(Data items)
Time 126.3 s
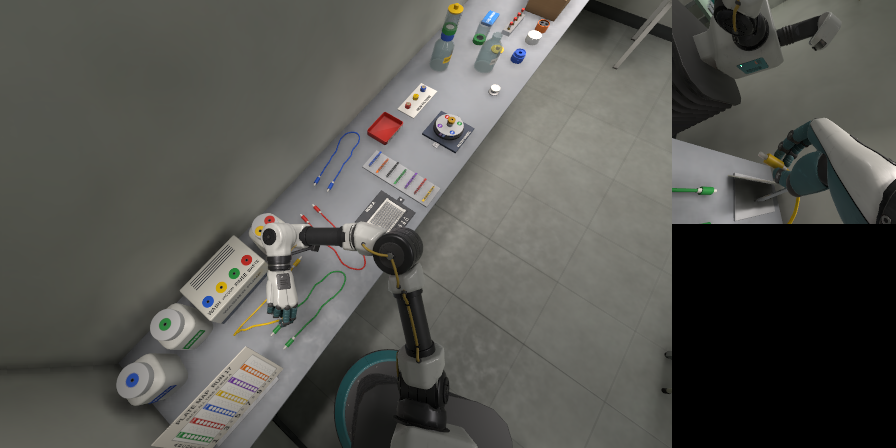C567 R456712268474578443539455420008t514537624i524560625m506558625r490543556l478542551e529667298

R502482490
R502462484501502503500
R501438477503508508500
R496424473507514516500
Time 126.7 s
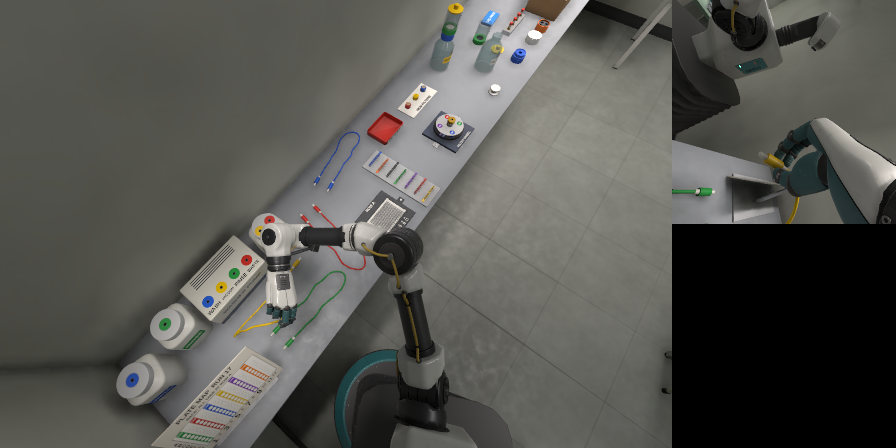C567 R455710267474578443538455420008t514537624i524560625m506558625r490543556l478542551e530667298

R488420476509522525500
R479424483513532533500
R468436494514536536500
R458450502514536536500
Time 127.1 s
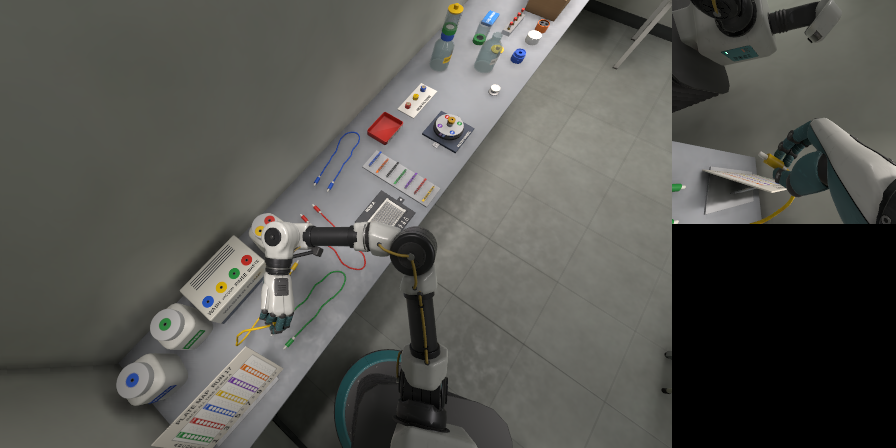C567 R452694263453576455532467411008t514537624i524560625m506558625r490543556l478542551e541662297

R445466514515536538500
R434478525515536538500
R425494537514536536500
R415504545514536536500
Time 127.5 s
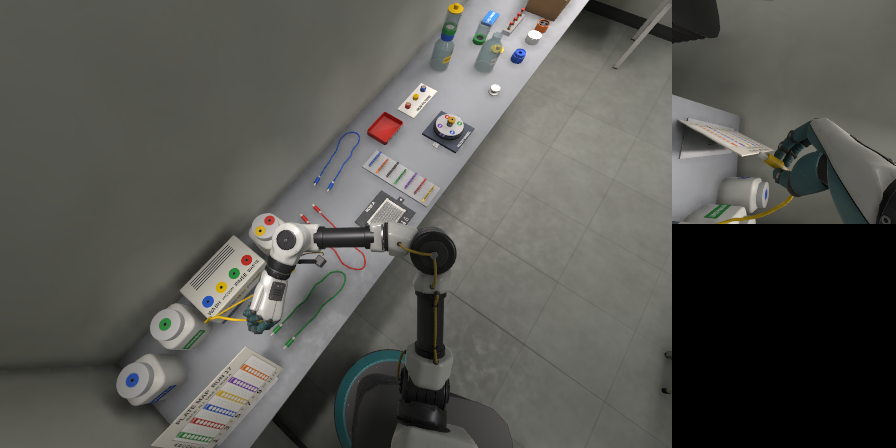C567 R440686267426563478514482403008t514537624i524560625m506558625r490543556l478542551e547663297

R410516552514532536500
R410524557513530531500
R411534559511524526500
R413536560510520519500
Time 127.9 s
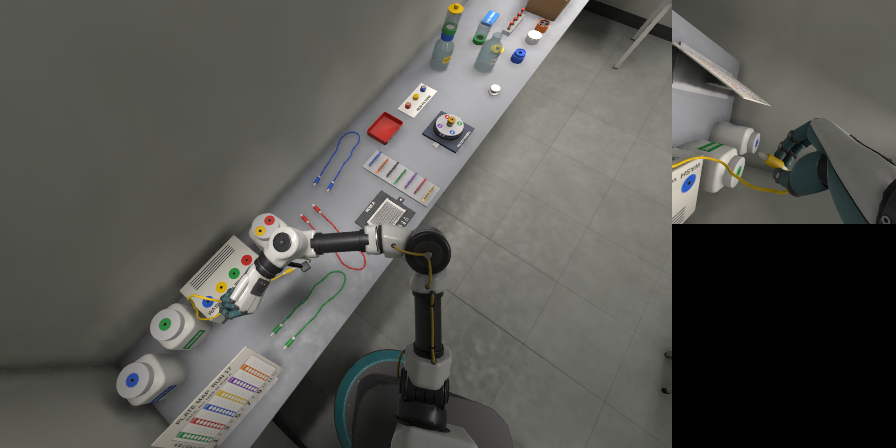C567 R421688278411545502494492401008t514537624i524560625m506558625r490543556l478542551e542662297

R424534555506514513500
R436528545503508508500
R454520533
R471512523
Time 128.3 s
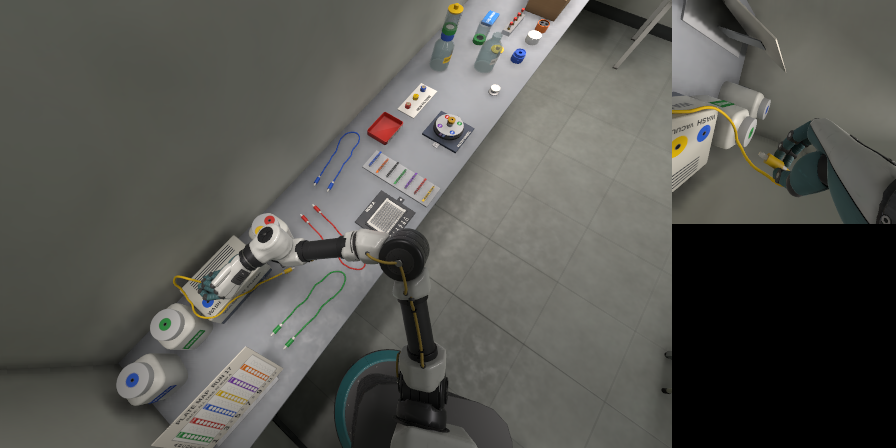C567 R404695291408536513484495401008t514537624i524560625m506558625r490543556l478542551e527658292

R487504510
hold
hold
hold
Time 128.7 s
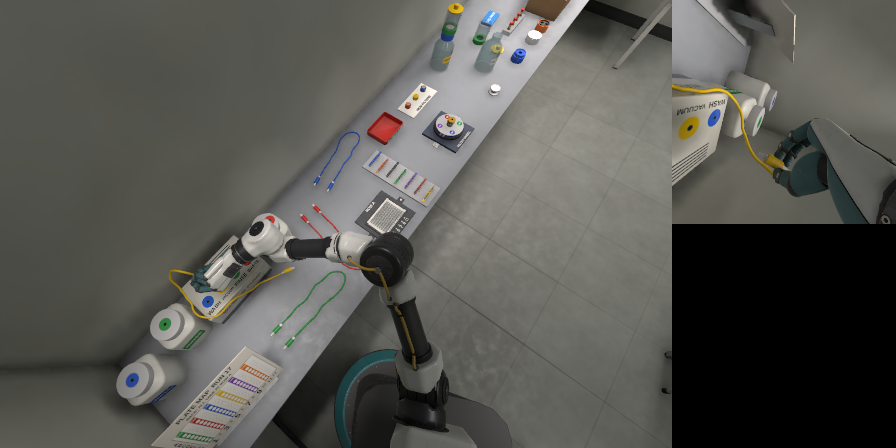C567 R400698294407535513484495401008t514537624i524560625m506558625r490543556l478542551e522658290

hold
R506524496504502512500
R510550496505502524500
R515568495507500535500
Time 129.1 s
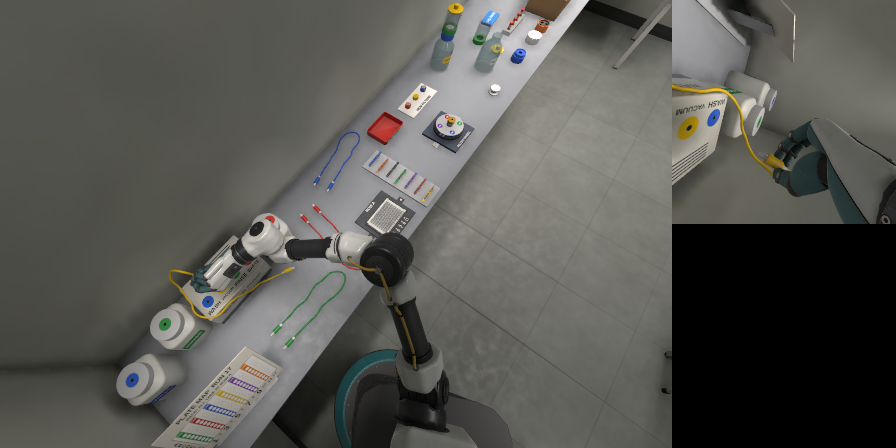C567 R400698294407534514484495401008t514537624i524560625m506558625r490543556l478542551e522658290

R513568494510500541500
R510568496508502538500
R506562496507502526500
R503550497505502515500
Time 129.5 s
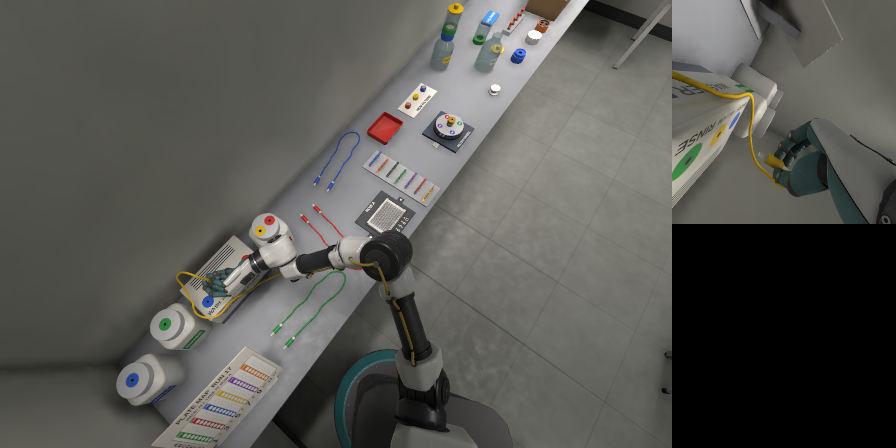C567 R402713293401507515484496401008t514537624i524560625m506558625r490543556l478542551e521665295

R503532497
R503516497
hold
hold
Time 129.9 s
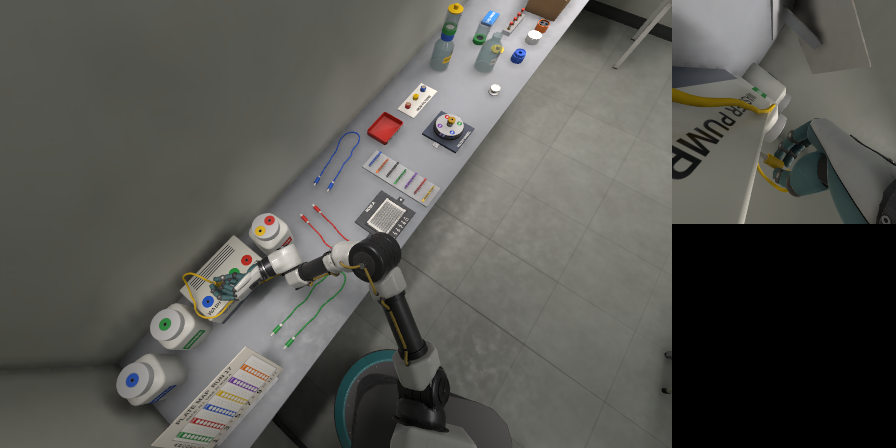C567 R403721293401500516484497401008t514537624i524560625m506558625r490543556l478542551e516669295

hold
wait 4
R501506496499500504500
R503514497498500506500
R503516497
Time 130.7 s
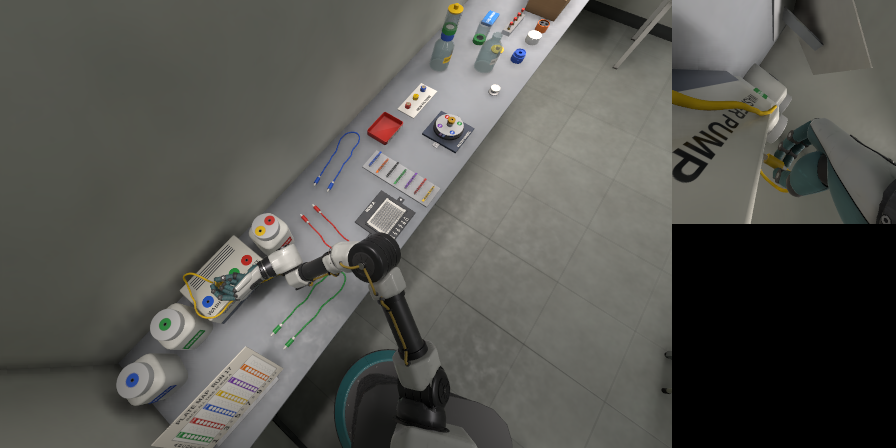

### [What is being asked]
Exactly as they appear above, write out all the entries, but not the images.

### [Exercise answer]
Time 126.3 s
C567 R456712268474578443539455420008t514537624i524560625m506558625r490543556l478542551e529667298

R502482490
R502462484501502503500
R501438477503508508500
R496424473507514516500
Time 126.7 s
C567 R455710267474578443538455420008t514537624i524560625m506558625r490543556l478542551e530667298

R488420476509522525500
R479424483513532533500
R468436494514536536500
R458450502514536536500
Time 127.1 s
C567 R452694263453576455532467411008t514537624i524560625m506558625r490543556l478542551e541662297

R445466514515536538500
R434478525515536538500
R425494537514536536500
R415504545514536536500
Time 127.5 s
C567 R440686267426563478514482403008t514537624i524560625m506558625r490543556l478542551e547663297

R410516552514532536500
R410524557513530531500
R411534559511524526500
R413536560510520519500
Time 127.9 s
C567 R421688278411545502494492401008t514537624i524560625m506558625r490543556l478542551e542662297

R424534555506514513500
R436528545503508508500
R454520533
R471512523
Time 128.3 s
C567 R404695291408536513484495401008t514537624i524560625m506558625r490543556l478542551e527658292

R487504510
hold
hold
hold
Time 128.7 s
C567 R400698294407535513484495401008t514537624i524560625m506558625r490543556l478542551e522658290

hold
R506524496504502512500
R510550496505502524500
R515568495507500535500
Time 129.1 s
C567 R400698294407534514484495401008t514537624i524560625m506558625r490543556l478542551e522658290

R513568494510500541500
R510568496508502538500
R506562496507502526500
R503550497505502515500
Time 129.5 s
C567 R402713293401507515484496401008t514537624i524560625m506558625r490543556l478542551e521665295

R503532497
R503516497
hold
hold
Time 129.9 s
C567 R403721293401500516484497401008t514537624i524560625m506558625r490543556l478542551e516669295

hold
wait 4
R501506496499500504500
R503514497498500506500
R503516497
Time 130.7 s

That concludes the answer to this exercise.